Ce statut lui fera d’ailleurs prendre position publiquement, dans une première tribune cosignée avec ses consœurs Caroline Samer et Alexandra Calmy, médecins aux Hôpitaux universitaires de Genève (HUG). "Les femmes peuvent être plus sujettes que les hommes à la cyberintimidation, qui vise à dénigrer leur probité et leur compétence scientifique. Les commentaires sont souvent dirigés contre leurs caractéristiques physiques ou destinés à les juger et à leur nuire", témoignent les trois médecins dans les colonnes du Lancet, arguant que "l'image des femmes dans les rôles scientifiques doit être normalisée". Face à ce torrent de haine, déversé par des partisans de Didier Raoult avant qu'ils ne soient relayés par des antivax, Karine Lacombe a choisi d’emprunter la voie judiciaire. Mais sa plainte a fini par être classée sans suite, faute d’identification des auteurs. 

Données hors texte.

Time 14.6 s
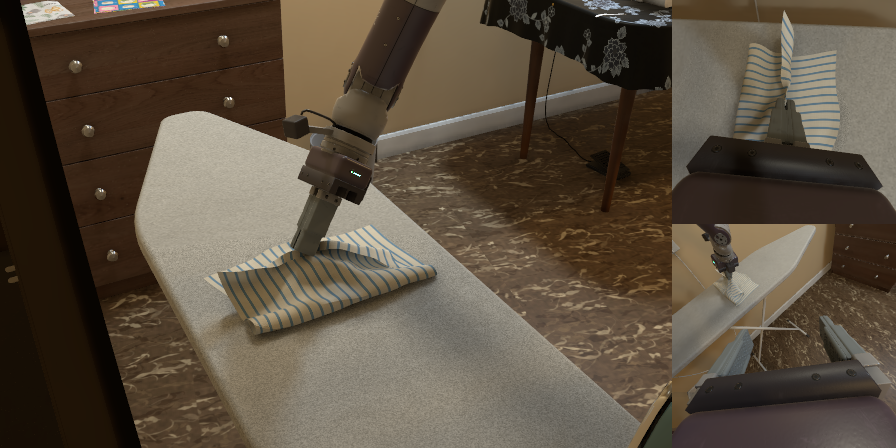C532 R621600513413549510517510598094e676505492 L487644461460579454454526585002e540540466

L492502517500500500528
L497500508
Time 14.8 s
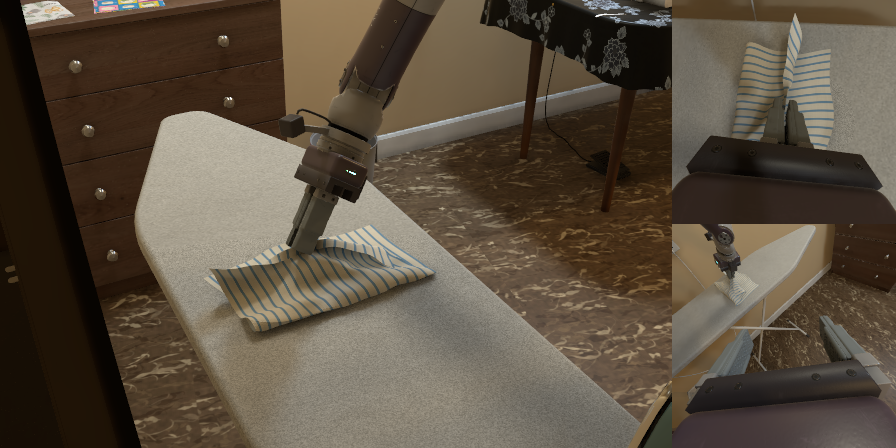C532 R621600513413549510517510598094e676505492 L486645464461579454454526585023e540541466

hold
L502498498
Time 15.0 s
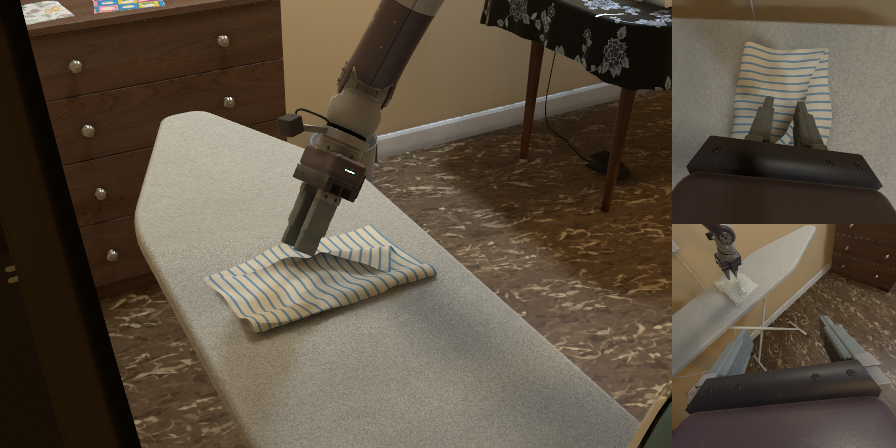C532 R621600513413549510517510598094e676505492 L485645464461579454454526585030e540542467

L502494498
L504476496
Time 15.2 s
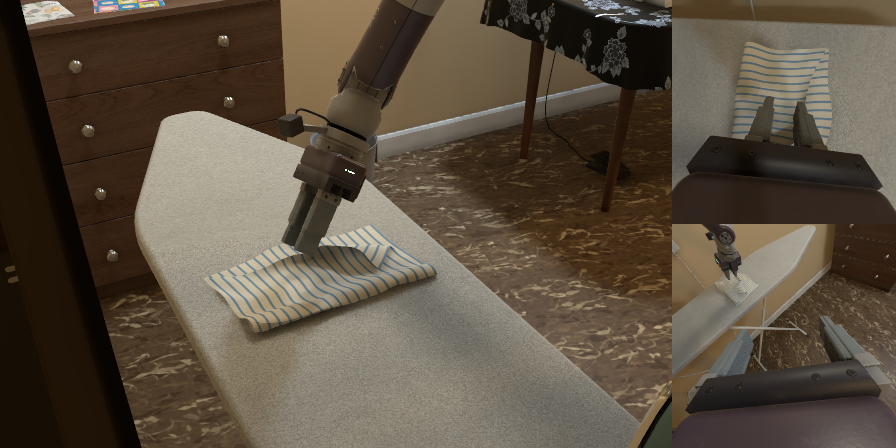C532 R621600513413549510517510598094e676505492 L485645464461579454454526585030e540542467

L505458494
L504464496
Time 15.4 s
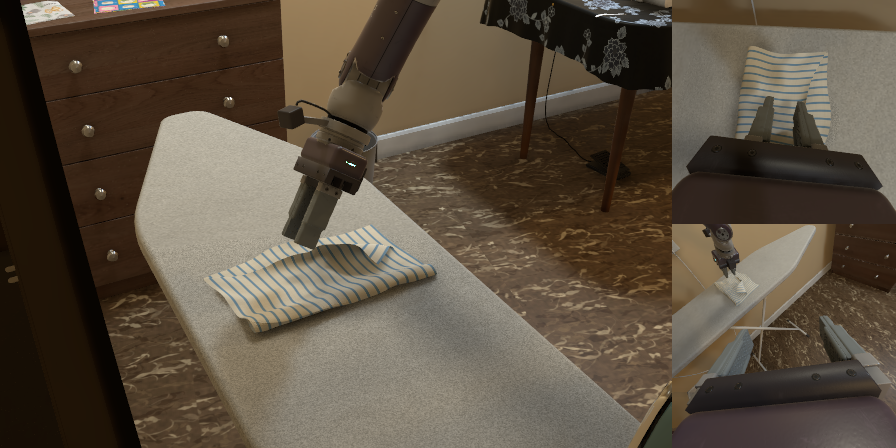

Pas de quoi décourager l’infectiologue, qui continue de saisir les opportunités médiatiques pour prendre part au combat.  Mais après un an et demi de pandémie, le manque de soutien public devient pesant. "Que font les autorités pour lutter contre ça ? Pourquoi le parquet ne se saisit pas ?", s’interroge Karine Lacombe, regrettant ce silence de l’État. "On nous menace, mais des centres de vaccination et des pharmacies ont été détruits. Il faut que les autorités s’expriment publiquement et prennent position." En juin, le sénateur socialiste Bernard Jomier, interpellé par Citizen4Science, interrogeait le gouvernement sur ses actions pour "protéger les scientifiques victimes de ces actes". Une demande restée lettre morte à ce jour.